Telling the story of family from the steps of origination
David Reavis grew up in Vance County. That of itself is not unusual — the Reavis family has been doing that for more than two centuries.
It began when Samuel Reavis and his family moved to the area in about 1787.
One son, Samuel Jones Reavis, built a house on Indian Creek, now known as Satterwhite Point Road.
The “Old Reavis House” still stands and was occupied continuously by a member of the Reavis family until James Reavis died in 2009.

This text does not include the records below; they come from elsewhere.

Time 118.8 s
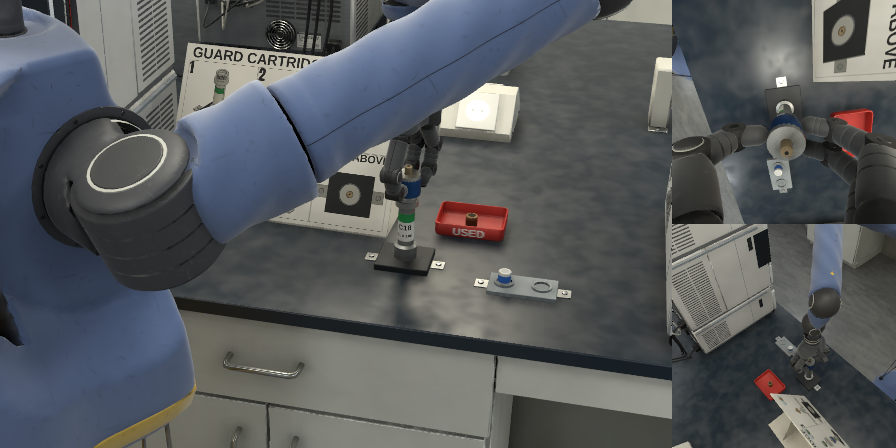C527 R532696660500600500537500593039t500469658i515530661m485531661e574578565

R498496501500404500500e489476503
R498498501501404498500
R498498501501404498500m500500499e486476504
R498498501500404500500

His son, David Reavis, has written a book that chronicles some of the family history. The book, “Upon These Stones,” got its name from the stone steps leading up to the front door of the Old Reavis House.
In 1860 the house was occupied by Lewis Pleasant Reavis and Mary Coghill Reavis, along with six of their eight children. Two sons, Samuel Wesley Reavis and Thomas Coghill Reavis, joined the North Carolina 23rd Regiment and went off to war.

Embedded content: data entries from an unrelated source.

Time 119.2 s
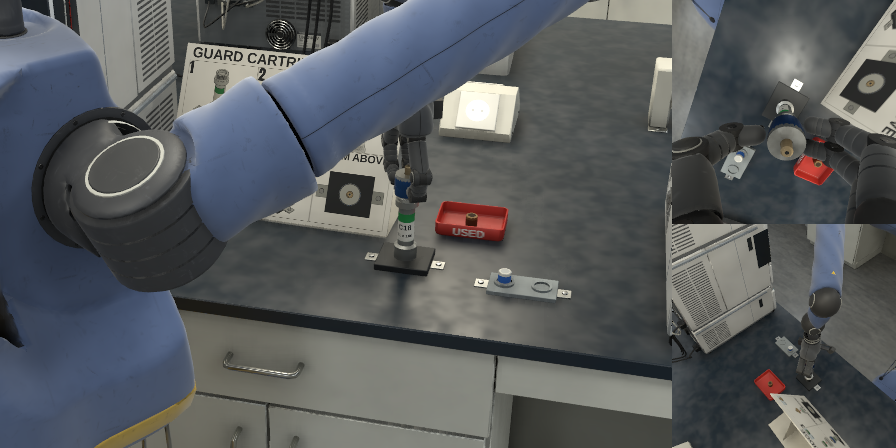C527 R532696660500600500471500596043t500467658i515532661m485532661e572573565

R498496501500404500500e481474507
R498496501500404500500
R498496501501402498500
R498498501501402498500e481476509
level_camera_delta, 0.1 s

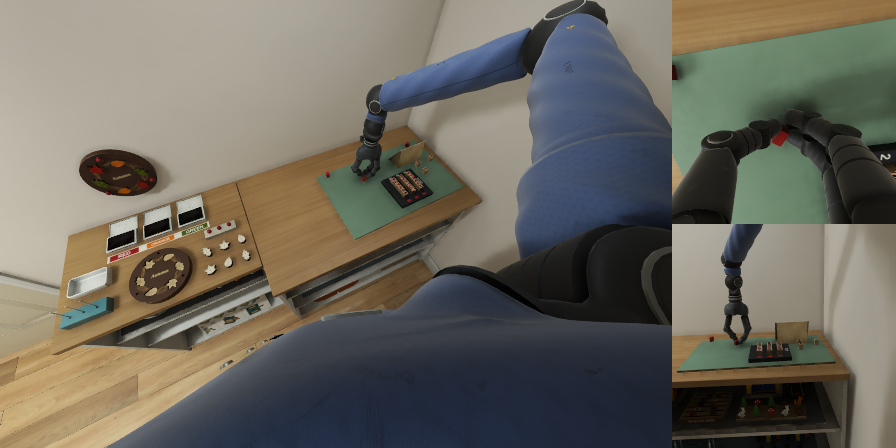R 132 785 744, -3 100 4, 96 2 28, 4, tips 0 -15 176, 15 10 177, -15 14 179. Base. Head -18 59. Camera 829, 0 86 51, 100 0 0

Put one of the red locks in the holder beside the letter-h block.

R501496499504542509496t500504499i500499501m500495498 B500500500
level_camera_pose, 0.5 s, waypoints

“Thomas was my great-granddaddy,” the author said. A son-in-law, Alexander Wortham who is married to daughter Lucy, also goes off to war.
Reavis tells the story of the war’s battles through the three soldiers.
“The best chapter is about the Battle of Gettysburg,” he said. “The 23rd Regiment was in the very first day of the battle. It almost got wiped out. For this chapter, I have letters that Jonathan Fuller Coghill of Kittrell wrote that give an eyewitness account of the battle.”
Another part of the family story is far from the battlefields.
“On the home front, I focus on family members that stayed at home and what they had to endure,” Reavis said.
It was a time of economic depression, for the family as well as the state. At one point when the family was in great need, Lewis Reavis was able to sell 624 pounds of bacon to a Confederate cavalry regiment quartered at nearby Ridgeway for $1 a pound. Nevertheless, the 1870 census showed that the family’s net worth had dropped from $19,800 in 1860 to $1,000 in the decade encompassing the war and its aftermath.
Although the war carries the brothers far afield, “everything originates on the steps,” Reavis said. “They go off to war from the steps. They return to the steps.” Lewis Reavis had 17 slaves. “He freed the slaves on the steps. Slaves were the ones who built the steps.”
Reavis said, “Ninety percent of the book is true. The dates are true. The characters are true. But I wasn’t there and I had to imagine what the conversations were. Some of the words of the characters were handed down. I heard them from my mother.”
David Reavis became an author through a roundabout route. After graduating from Henderson High School (now Henderson Middle School), he attended East Carolina University, where he majored in finance.
He worked for the State of North Carolina for 36 years until he retired in 2011. But work on his family history didn’t wait for retirement.
“I’ve worked on the family genealogy for 35 years,” Reavis said. “I did this before there was an Internet. I went to the courthouses.”
That meant thumbing through files by hand. Today, much of that same information is available on line.
The family cemetery lies near the Old Reavis House. Reavis said the epitaph on Lucy Reavis’ tombstone captures the purpose of his book.
It reads, “Gone but not forgotten,”
“My question is, ‘Forgotten by whom?’” Reavis asked.
In sharing memories of his family, Reavis describes a history common to many. “The book describes the heritage of a southern family,” he said. “It was typical not just of my family but of other families.”
In that way, the book tells us much about our own histories, histories that may be gone but should not be forgotten.